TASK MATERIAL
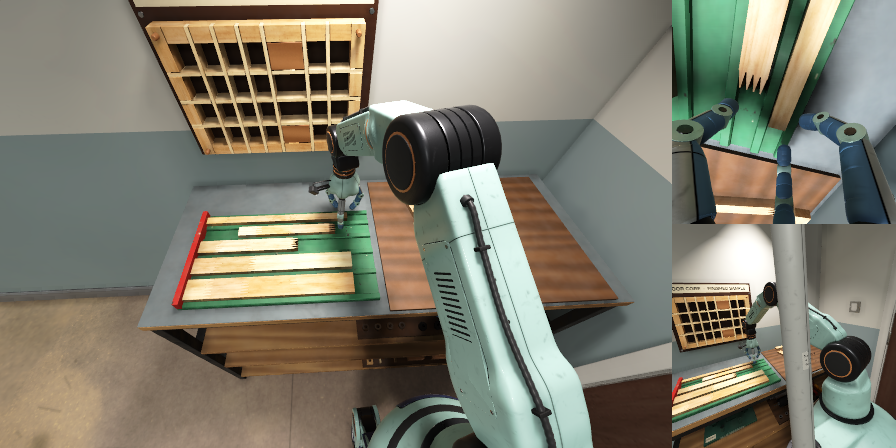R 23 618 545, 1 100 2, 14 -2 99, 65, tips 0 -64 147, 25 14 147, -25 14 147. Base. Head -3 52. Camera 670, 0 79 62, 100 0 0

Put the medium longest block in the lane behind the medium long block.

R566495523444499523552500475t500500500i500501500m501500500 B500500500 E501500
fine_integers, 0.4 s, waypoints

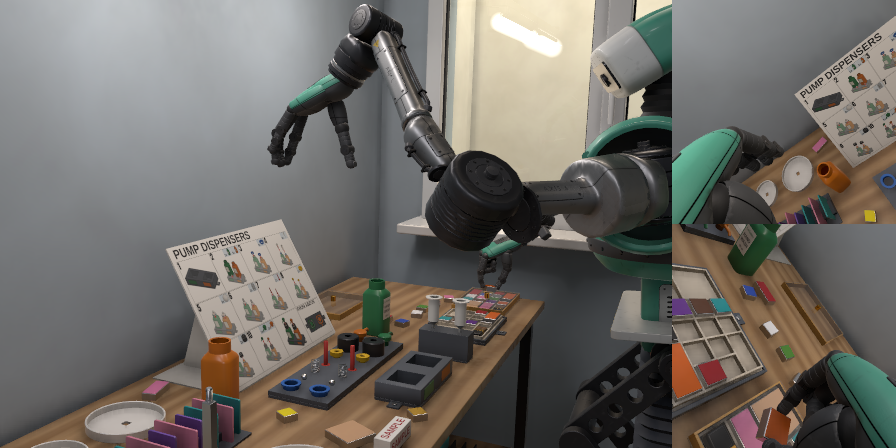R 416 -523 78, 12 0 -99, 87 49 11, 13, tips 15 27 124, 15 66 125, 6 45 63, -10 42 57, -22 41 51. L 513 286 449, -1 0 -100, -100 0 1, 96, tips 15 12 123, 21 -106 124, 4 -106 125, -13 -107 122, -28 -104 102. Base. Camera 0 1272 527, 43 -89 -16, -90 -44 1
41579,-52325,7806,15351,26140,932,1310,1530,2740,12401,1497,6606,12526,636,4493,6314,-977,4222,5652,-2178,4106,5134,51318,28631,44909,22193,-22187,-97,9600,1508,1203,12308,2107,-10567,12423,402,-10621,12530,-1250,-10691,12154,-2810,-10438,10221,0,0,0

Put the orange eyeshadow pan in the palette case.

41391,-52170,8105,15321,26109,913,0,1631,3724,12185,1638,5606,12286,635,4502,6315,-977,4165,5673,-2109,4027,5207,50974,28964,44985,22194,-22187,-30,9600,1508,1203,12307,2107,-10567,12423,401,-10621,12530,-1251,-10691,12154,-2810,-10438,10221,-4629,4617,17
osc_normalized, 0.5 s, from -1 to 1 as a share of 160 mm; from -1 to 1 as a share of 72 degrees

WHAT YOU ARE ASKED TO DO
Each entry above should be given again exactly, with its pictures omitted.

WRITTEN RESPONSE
R 23 618 545, 1 100 2, 14 -2 99, 65, tips 0 -64 147, 25 14 147, -25 14 147. Base. Head -3 52. Camera 670, 0 79 62, 100 0 0

Put the medium longest block in the lane behind the medium long block.

R566495523444499523552500475t500500500i500501500m501500500 B500500500 E501500
fine_integers, 0.4 s, waypoints

R 416 -523 78, 12 0 -99, 87 49 11, 13, tips 15 27 124, 15 66 125, 6 45 63, -10 42 57, -22 41 51. L 513 286 449, -1 0 -100, -100 0 1, 96, tips 15 12 123, 21 -106 124, 4 -106 125, -13 -107 122, -28 -104 102. Base. Camera 0 1272 527, 43 -89 -16, -90 -44 1
41579,-52325,7806,15351,26140,932,1310,1530,2740,12401,1497,6606,12526,636,4493,6314,-977,4222,5652,-2178,4106,5134,51318,28631,44909,22193,-22187,-97,9600,1508,1203,12308,2107,-10567,12423,402,-10621,12530,-1250,-10691,12154,-2810,-10438,10221,0,0,0

Put the orange eyeshadow pan in the palette case.

41391,-52170,8105,15321,26109,913,0,1631,3724,12185,1638,5606,12286,635,4502,6315,-977,4165,5673,-2109,4027,5207,50974,28964,44985,22194,-22187,-30,9600,1508,1203,12307,2107,-10567,12423,401,-10621,12530,-1251,-10691,12154,-2810,-10438,10221,-4629,4617,17
osc_normalized, 0.5 s, from -1 to 1 as a share of 160 mm; from -1 to 1 as a share of 72 degrees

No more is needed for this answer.